Operação Overclean investiga desvio bilionário de recursos públicos

A Operação Overclean, deflagrada pela Polícia Federal em 10 de dezembro de 2024, apura um suposto esquema de desvio de aproximadamente R$ 1,4 bilhão em recursos do Departamento Nacional de Obras Contra as Secas (Dnocs).

Segundo as investigações:

  • Recursos oriundos de emendas parlamentares eram direcionados a projetos previamente selecionados;
  • Empresas ligadas ao esquema eram beneficiadas em processos de licitação;
  • Havia indícios de superfaturamento de obras públicas, especialmente em municípios da Bahia.

A Polícia Federal aponta Marcos de Moura como um dos operadores centrais do esquema, atuando na intermediação entre empresários e agentes públicos, além de facilitar agendas e contatos com estruturas governamentais.

Apreensão de dinheiro em espécie impulsionou investigação

A origem das investigações remonta à apreensão de R$ 1,5 milhão em espécie em uma aeronave que partia de Salvador com destino a Brasília.
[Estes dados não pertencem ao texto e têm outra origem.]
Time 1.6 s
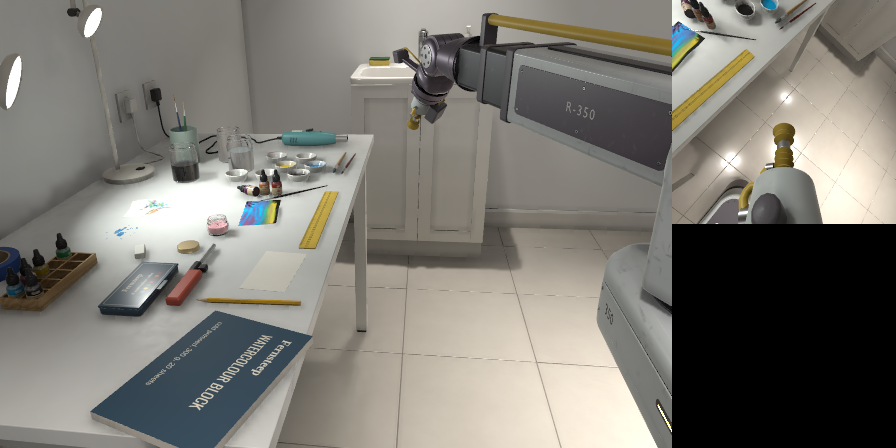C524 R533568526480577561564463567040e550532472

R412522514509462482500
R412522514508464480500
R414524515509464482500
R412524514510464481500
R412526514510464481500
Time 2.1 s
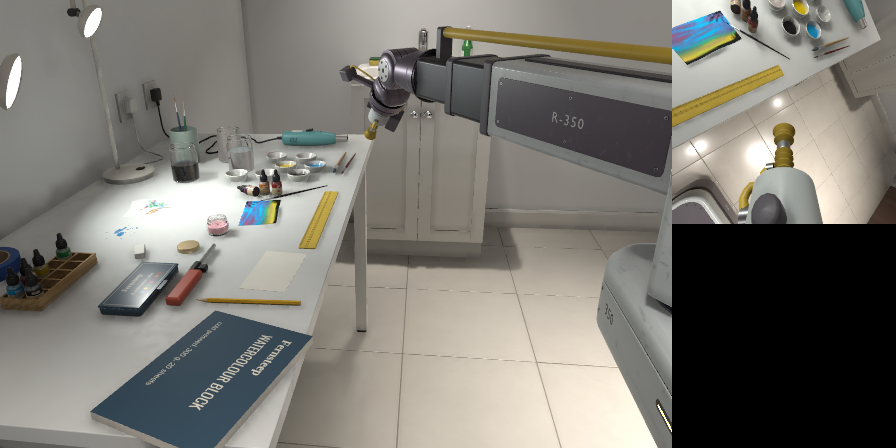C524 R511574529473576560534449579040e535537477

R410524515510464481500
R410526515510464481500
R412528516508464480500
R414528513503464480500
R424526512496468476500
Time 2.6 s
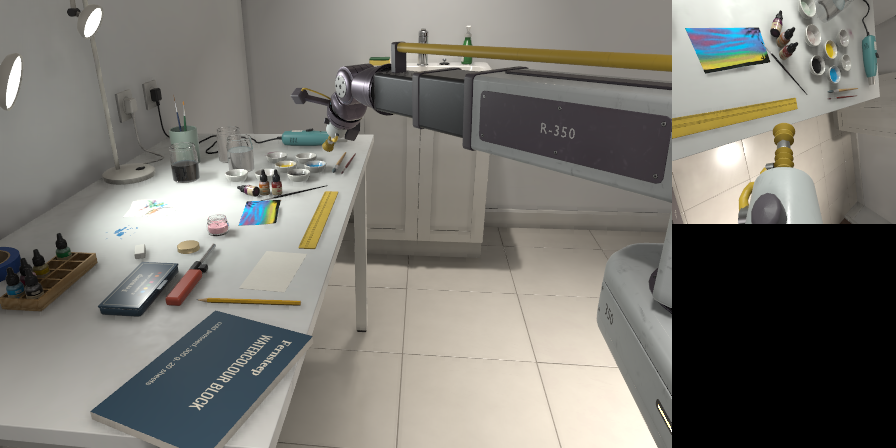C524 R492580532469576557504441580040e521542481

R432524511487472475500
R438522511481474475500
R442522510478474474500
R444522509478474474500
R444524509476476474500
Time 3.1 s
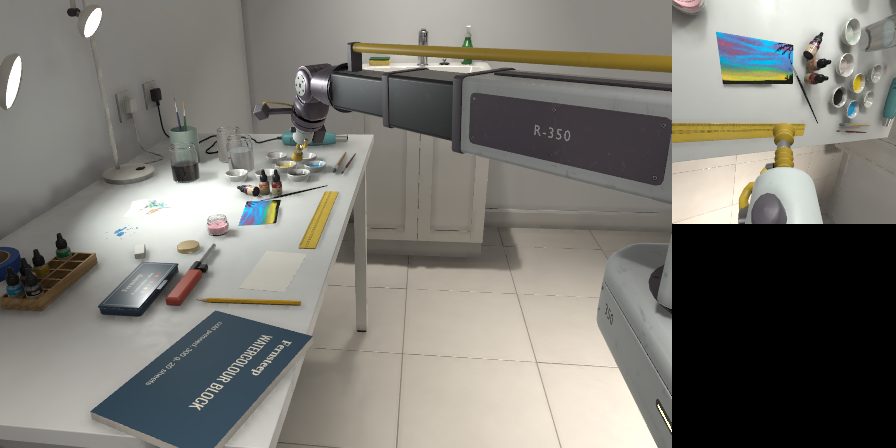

O episódio levantou suspeitas sobre a circulação de recursos não declarados e deu impulso às apurações que culminaram na Operação Overclean.

A partir desse evento, os investigadores passaram a rastrear fluxos financeiros, contratos públicos e relações empresariais, identificando uma rede complexa de conexões entre empresas privadas e agentes políticos.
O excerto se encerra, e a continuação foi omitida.